至于封印,壓下被心魔滋生情感後,婚契不是問題。
能封印最好,沒有封印也應該不會又太大的影響。
可惜,此刻的阿秀還不知道什麼叫做:占有欲。
不然,他絕對不會像此刻這般笃定,随後啪啪打他的劍臉。
飲下靈雨,阿秀引動劍身上的神識,果然發現自己的神識上多出了許多白色的纏繞。
虛虛實實。
想來,這應該便是被心魔催生的情感了。
催動方才吸收的靈力,阿秀将神識中的白色纏繞一點一點的覆蓋上靈氣。
直到所有的白色全部被靈氣包圍,阿秀才緩緩沉下心神。
睜開眼,外頭蒙蒙亮,已經有灑掃的小和尚在活。
阿秀用盡剩下的力氣撤了結界,身子一歪便倒在床上陷入了黑暗。
不知過了多久,阿秀感覺到一陣不屬于自己的劍氣從身旁不停傳來。
睜開眼,便看到李蓮花坐在床腳手中正握着把和他氣息相連的劍。
眼中壓下不悅,阿秀撐着身子坐起,這才看到,床前還站着三個人。
李蓮花見道阿秀醒過來,說了句拔不動,便将劍還給了白彼佛三人看向阿秀。
“你怎麼樣?”
阿秀看了眼李蓮花,神色淡淡的靠向牆:“放心,我沒事。”
聞言李蓮花一怔,他直覺阿秀仿佛回到了剛開始的樣子。
就仿佛,仿佛。
李蓮花收回眼神,沒有敢繼續往下想。
一旁江鶴白喏喏開口,繼續他們的試探大業:
“李神醫,在下一直有一個疑問。”
“就是李神醫你為何一直不以真面目示人呢?”
李蓮花聞言便趕緊将放才那吓人的想法放下,轉頭先應付白彼佛三人:
“白院主,是這樣的。
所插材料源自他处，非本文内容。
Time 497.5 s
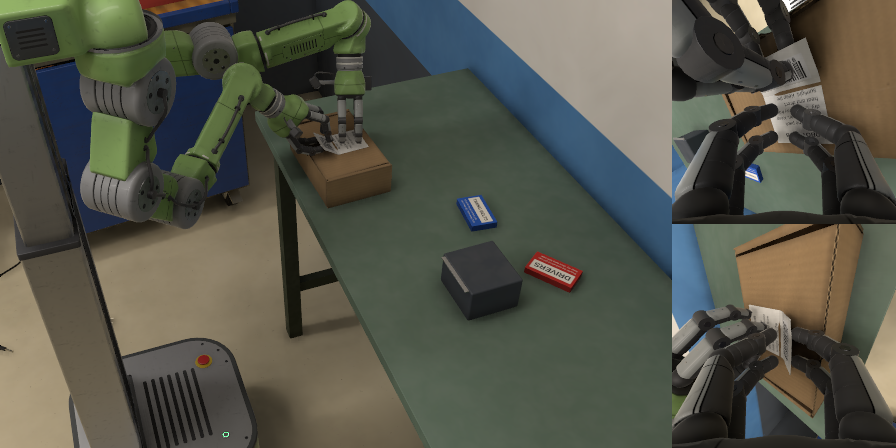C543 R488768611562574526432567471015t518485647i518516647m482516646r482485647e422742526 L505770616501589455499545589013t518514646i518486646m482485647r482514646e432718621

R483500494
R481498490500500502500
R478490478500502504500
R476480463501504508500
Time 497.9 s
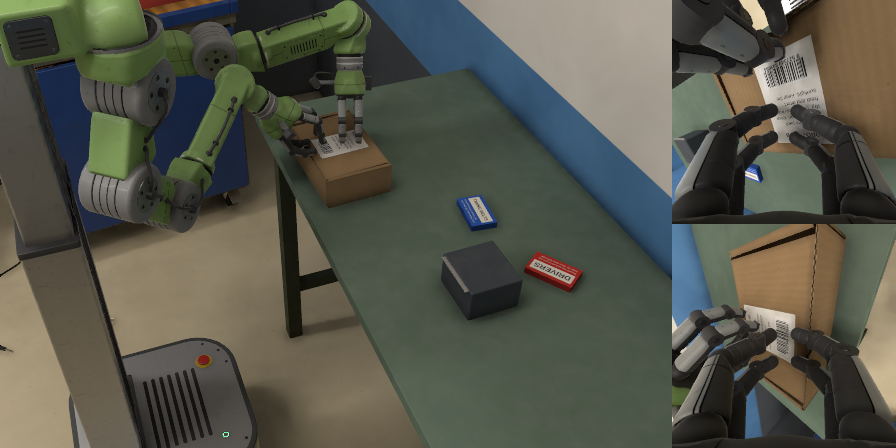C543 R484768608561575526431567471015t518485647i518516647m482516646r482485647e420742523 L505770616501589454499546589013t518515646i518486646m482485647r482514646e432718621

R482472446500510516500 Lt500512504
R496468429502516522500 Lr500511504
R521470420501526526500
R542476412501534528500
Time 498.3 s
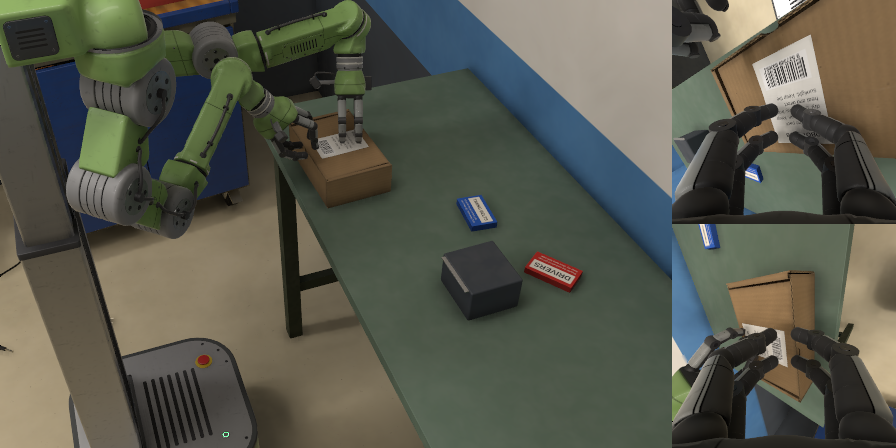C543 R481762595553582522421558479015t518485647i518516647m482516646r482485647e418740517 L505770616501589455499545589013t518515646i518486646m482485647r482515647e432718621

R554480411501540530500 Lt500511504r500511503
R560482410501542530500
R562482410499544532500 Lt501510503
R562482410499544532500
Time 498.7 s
”
“我呢就是一個江湖遊醫居無定所,救死扶傷是我的職責。”
“可是呢,我這救好了好人壞人要殺我,救好了壞人呢,好人也不太願意。”
“如今賞劍大會這麼多人,我仇家也蠻多在的。”
“為求自保,我帶個面具,也不算過分吧?”
江鶴白聞言點點頭,“哎哎,确實不過分。”
說罷,給身旁三人遞個眼色,表示自己已經铩羽,靠他們了。
紀漢佛拿着劍搖了搖頭,看向雲彼丘。
雲彼丘了然,“李神醫,我總覺得我在哪兒見過你。”
聽到雲彼丘的話,李蓮花一改之前穩重,仿佛聽到什麼大好事一般跳到雲彼丘面前。
“你見過我兄長?”
雲彼丘見狀微微一愣,顯然沒有想到李蓮花會是這個反應:“兄長?”
聽到雲彼丘的反問,李蓮花連連點頭上前拉住了雲彼丘的隔壁。
“對啊,我兄長,雲院主真的見過我兄長嗎?”
對于欺身上前李蓮花,雲彼丘不适的皺了皺眉。
李蓮花見狀趕忙松手:
“不好意思,不好意思。”
“是這樣的,我呢,有一個一胎同胞的哥哥。”
“我娘親我我倆起名,一個叫李蓮蓬,一個叫李蓮花。”
阿秀坐在李蓮花身後,看着李蓮花表演,心中暗笑。
不過,他還真發現李蓮花确實有個哥哥。
可惜了,看着命線,怕是早夭。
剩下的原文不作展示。